Currency exchange firm, Travelex, ‘being held to ransom’ by hackers demanding $6m

Currency exchange firm, Travelex, ‘being held to ransom’ by hackers demanding $6m | Secret Flying

A ransomware gang called “Sodinokibi” told the BBC it is behind the hack.

 

A ransomware cyber-attack on the currency exchange company, Travelex, has forced the firm to take down all of its global websites.

 

On New Year’s eve, hackers launched an attack on the Travelex network, holding the exchange ransom for $6 million in bitcoin.

 

The group claims it first gained access to the company’s network six months ago and has downloaded 5GB worth of sensitive customer data, including credit card and insurance information.

 

“In the case of payment, we will delete and will not use that [data]base and restore them the entire network. The deadline for doubling the payment is two days.
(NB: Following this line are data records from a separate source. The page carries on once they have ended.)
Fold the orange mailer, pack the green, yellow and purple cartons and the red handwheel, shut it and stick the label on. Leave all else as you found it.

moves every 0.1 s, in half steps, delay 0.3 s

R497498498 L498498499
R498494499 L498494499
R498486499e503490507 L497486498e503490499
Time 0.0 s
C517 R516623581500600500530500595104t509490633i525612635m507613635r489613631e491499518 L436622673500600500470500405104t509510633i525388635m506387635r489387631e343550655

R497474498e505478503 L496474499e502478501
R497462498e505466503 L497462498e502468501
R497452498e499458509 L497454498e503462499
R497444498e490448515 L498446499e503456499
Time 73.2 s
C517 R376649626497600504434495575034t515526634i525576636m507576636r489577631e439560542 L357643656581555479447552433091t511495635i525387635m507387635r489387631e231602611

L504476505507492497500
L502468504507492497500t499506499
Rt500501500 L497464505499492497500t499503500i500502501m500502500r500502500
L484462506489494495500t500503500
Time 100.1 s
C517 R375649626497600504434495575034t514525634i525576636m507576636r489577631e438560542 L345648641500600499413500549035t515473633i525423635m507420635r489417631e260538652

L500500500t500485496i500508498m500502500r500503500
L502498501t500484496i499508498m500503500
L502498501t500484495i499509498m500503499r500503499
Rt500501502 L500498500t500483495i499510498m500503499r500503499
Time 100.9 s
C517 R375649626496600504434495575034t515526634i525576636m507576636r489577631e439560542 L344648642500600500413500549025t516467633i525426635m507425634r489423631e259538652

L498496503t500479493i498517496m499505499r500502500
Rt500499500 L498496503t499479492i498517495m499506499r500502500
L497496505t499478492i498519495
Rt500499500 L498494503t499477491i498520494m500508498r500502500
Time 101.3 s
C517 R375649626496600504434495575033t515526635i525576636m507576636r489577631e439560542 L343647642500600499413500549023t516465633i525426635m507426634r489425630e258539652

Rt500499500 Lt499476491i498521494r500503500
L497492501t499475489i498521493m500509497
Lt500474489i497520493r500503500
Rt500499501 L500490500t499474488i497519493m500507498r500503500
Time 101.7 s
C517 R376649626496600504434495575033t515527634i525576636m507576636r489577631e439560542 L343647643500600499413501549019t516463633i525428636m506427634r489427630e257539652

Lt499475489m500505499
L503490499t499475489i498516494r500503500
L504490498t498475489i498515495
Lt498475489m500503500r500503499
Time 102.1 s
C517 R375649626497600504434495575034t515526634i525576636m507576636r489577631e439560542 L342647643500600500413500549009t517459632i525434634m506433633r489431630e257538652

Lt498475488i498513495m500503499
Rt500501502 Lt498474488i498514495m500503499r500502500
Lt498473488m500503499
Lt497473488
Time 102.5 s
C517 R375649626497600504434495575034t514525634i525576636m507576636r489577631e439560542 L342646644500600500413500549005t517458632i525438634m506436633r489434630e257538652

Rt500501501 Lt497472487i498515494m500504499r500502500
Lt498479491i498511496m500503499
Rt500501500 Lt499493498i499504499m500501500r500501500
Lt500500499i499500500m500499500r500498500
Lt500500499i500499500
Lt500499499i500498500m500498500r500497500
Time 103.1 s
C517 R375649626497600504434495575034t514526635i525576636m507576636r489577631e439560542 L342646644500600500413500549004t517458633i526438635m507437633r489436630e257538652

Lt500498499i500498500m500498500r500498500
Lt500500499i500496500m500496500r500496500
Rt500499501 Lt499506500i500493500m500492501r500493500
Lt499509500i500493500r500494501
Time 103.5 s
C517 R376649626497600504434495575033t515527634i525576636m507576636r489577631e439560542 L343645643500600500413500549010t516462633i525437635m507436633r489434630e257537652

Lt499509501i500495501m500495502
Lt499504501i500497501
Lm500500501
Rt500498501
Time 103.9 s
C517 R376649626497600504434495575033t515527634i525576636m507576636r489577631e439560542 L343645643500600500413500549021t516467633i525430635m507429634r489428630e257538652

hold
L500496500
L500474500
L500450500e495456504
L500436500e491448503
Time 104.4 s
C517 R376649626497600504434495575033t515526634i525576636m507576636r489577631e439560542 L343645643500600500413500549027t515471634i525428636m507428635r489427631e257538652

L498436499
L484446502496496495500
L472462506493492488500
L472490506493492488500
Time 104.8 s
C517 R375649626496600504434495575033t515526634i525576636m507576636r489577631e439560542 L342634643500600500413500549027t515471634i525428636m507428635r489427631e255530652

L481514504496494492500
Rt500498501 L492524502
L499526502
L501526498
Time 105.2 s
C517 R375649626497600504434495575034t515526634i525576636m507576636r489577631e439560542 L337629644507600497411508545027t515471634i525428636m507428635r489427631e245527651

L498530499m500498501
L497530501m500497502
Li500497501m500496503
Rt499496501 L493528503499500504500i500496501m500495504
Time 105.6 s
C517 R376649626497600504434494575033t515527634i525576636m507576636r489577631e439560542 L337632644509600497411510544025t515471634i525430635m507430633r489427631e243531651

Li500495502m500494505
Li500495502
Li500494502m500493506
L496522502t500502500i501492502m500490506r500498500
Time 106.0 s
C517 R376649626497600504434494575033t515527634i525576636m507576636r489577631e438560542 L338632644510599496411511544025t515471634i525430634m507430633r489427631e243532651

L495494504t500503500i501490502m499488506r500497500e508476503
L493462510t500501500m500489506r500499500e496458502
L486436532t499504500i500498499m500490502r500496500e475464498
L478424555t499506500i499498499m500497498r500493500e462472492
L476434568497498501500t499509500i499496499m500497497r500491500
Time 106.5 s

Then another seven days and the sale of the entire base,” the hackers warned.

 

The London-based company has said there is no evidence customer data has been compromised.

 

The Travelex website continues to be down, with a press release on the homepage reading: “On Tuesday December 31st Travelex detected a software virus which had compromised some of its services.

 

“As previously announced, on discovering the virus, and as a precautionary measure, Travelex immediately took all its systems offline to prevent the spread of the virus further across the network.

 

“Whilst the investigation is still ongoing, Travelex has confirmed that the software virus is ransomware known as Sodinokibi, also commonly referred to as REvil. Travelex has proactively taken steps to contain the spread of the ransomware, which has been successful.”

 

Although online services are down, Travelex cashiers situated in many airports and high streets around the world have been resorting to using pen and paper when exchanging currencies.

 

Travelex operates in more than 70 countries worldwide, with more than 1,200 branches and 1,000 ATMs.